1

102 11 0
                                    


"Tembel kıçını yataktan kaldır! Sana bir daha söylemeyeceğim!"

"Git buradan Yeosang, sana gitmeyeceğimi söyledim." San büyük, kabarık mavi yorganının altından homurdandı. Yemek yemeye veya tuvalete gitmeye ihtiyacı olmadıkça yatak odasından çıkabildiği kadar uzun süre ayrılmaya niyeti yoktu.

Birden kapısı açıldı ve duvara çarptı. "Choi San, kovulmuş olman bütün yaz dairemizde somurtacağın anlamına gelmez! Yaşanacak bu kadar çok maceramız varken dünyadan saklanmana izin vermeyeceğim."

"Sikeyim macerayı. Ben sadece kendime acımak istiyorum."

"Olmuyor." Yeosang yorganı kaptı ve tüm gücüyle astı.

San inledi ve tenini öpen soğuk havayı savuşturmak için daha sıkı bir top gibi kıvrıldı ama işe yaramadı. Özellikle Yeosang yatağına yaslanıp San'ın yerinde zıplaması için onu itmeye başladığında.

"Siktir, tamam!" diye tersledi San, şilteye bir şaplak indirip doğrulup oturdu. "Dur artık!"

Yeosang ona gülümsedi. "Bavulunu çoktan topladım.

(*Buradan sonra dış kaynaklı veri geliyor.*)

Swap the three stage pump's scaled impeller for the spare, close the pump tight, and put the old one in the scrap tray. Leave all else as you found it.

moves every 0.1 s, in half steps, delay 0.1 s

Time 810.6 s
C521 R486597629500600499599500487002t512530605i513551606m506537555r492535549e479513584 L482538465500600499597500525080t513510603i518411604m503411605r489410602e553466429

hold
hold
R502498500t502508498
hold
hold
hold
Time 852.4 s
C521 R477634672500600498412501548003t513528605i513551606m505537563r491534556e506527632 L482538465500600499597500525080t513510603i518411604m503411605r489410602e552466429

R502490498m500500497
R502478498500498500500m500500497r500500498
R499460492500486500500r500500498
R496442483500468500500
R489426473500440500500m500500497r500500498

Dolabında kalan tek yedek kıyafet bugün giyeceğin. Git duş al, pis kokuyorsun." Bu son ifadeyle Yeosang odadan ayrıldı.

San inledi ve yatağına geri döndü, kollarını iki yanında iki yana açtı ve ıstırabına bir son vermesi için dua etti. O hiçbir şeydi. Hayatta gerçek bir amacı yoktu. Cehennem, bir kutuyu kaçırdığı ve yanlış şirkete gönderildiği için malzemeleri ayırmak kadar basit bir işten kovuldu. Elbette, bunu ilk kez yapmıyordu... ama her zaman iyi bir iş çıkarmak için elinden gelenin en iyisini yapmıştı.

Gerçi bu onun hayatıydı. Üniversitede dans eğitimi almak için Yeosang ile şehre taşındığından beri San, hayatının kontrolünden çıktığını hissetmişti. Buraya Yeosang için geldi. Ve dans etmeyi sevmesine rağmen, ona karşı aynı türden bir tutkusu yoktu.

Ve bu düşünce süreci gülünçtü çünkü San doğal olmayan bir şekilde yetenekliydi, öyle ki, sınıf arkadaşları onlar kadar çaba göstermeyince ona kızdılar.

Bu yüzden okulu bıraktı ve o zamandan beri rastgele işlerde çalışıyordu.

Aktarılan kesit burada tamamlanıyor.